In order to improve a caricature artist’s business, Fielder recommends he start making his drawings more overtly insulting to his customers. The clever bit of reverse psychology actually works pretty well, but Fielder’s decision to encourage the artist to get profane has some horrific consequences when his racial prejudices start to come to the surface. Nathan For You is at its best when it reveals something about the people it’s documenting, often without it ever seeming intentional.

G&Y Auto Repair

A fairly straightforward idea that leads to results that are both hilarious and surprisingly effective, Nathan decides to hook G&Y Auto Repair owner Greg Boodaghian to a polygraph test while he gives quotes to customers. The idea worked, as customers actually believed that they were getting a fair price. Much of the episode’s comedy comes from Nathan’s dispute with those administering the polygraph test over whether he had ever “pleasured himself” to pornography, just in case you were worried the business scheme was a little too successful.

The best burger in LA

Fielder makes a local business owner put his money where his mouth is, suggesting that they offer $100 to anyone who disagrees with the claim that his burger is the best in the city.

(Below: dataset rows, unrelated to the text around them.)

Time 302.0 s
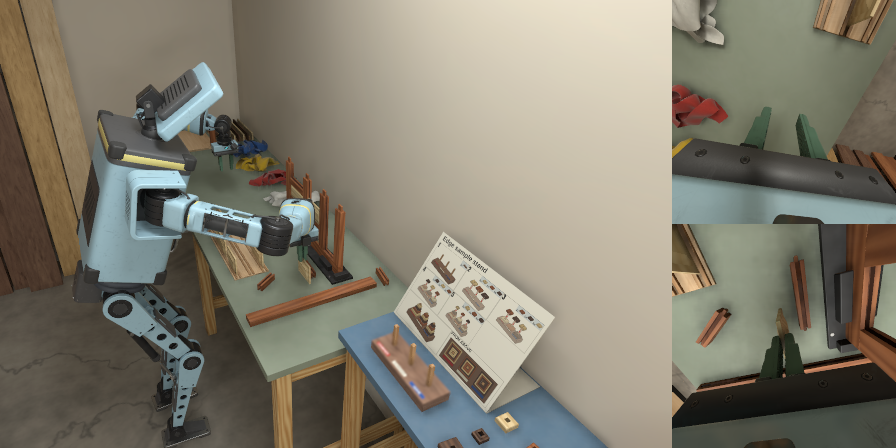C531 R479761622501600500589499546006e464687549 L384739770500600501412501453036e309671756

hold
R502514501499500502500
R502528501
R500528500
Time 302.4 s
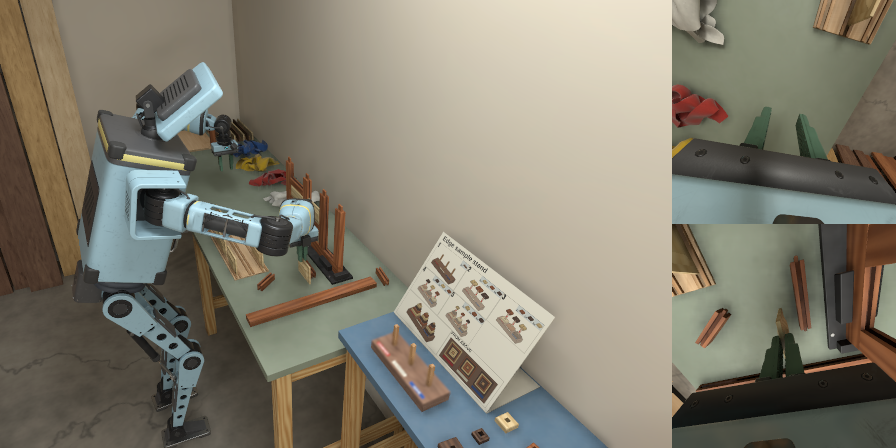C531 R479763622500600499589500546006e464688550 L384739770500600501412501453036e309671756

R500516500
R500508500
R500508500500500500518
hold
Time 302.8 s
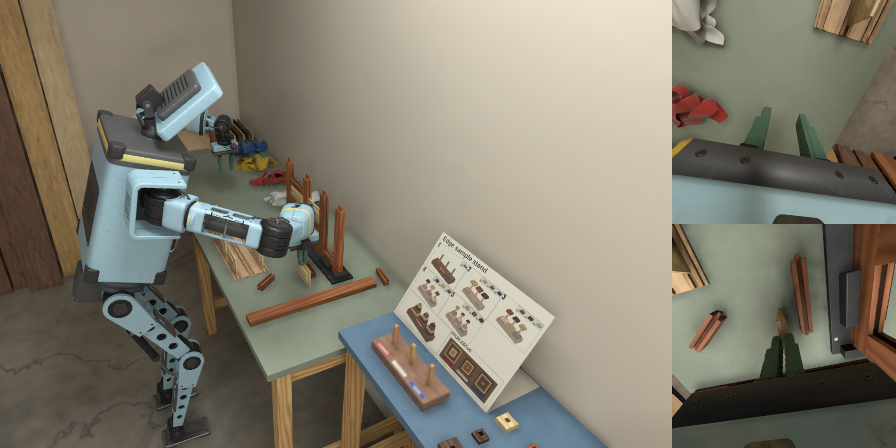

An obviously terrible idea, what makes this proposal so hilarious is the fact that he gets the business owner to sign off on it. The business owner won’t put his own money behind the claim, though, so Fielder pays $6,000 to everyone who disagrees about the burger.

Dating with someone over your shoulder

There’s plenty of danger in the world of online dating, which is why Fielder came up with a brilliant way to make sure that women feel safe when meeting men for the first time: He’ll follow the women and watch their every move. Effectively substituting one kind of creepy date for another, Fielder gets plenty of justified laughs out of this conceit, especially when we discover his plans for collecting fingerprints from potential dates.